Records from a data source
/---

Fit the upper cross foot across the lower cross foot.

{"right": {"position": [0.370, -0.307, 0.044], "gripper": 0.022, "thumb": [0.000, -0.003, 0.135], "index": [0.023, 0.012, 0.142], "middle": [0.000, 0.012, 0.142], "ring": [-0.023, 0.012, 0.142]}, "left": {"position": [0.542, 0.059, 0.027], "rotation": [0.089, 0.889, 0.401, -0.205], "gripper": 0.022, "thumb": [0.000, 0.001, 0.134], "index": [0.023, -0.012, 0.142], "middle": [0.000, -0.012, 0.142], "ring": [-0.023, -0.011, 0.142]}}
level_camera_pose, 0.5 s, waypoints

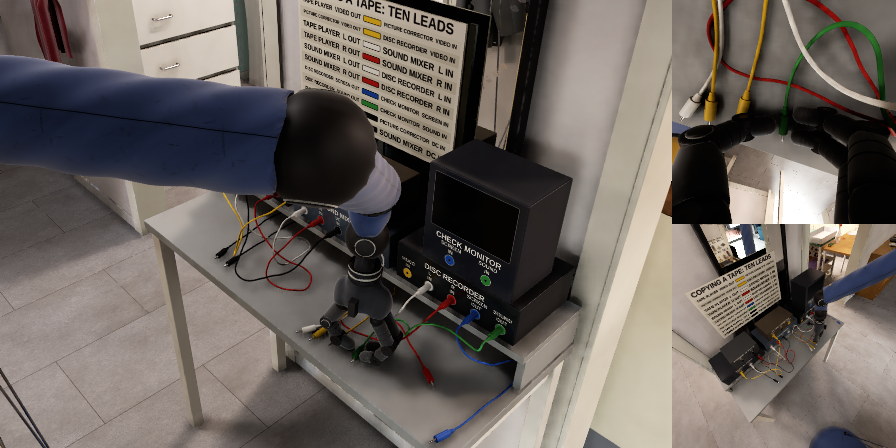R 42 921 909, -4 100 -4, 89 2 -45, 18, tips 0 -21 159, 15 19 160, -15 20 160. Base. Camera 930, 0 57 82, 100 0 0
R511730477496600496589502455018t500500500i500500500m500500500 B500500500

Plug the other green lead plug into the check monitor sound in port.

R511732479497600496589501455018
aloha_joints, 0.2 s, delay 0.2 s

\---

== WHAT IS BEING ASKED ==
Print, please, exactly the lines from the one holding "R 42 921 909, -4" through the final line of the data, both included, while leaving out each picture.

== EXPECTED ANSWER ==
R 42 921 909, -4 100 -4, 89 2 -45, 18, tips 0 -21 159, 15 19 160, -15 20 160. Base. Camera 930, 0 57 82, 100 0 0
R511730477496600496589502455018t500500500i500500500m500500500 B500500500

Plug the other green lead plug into the check monitor sound in port.

R511732479497600496589501455018
aloha_joints, 0.2 s, delay 0.2 s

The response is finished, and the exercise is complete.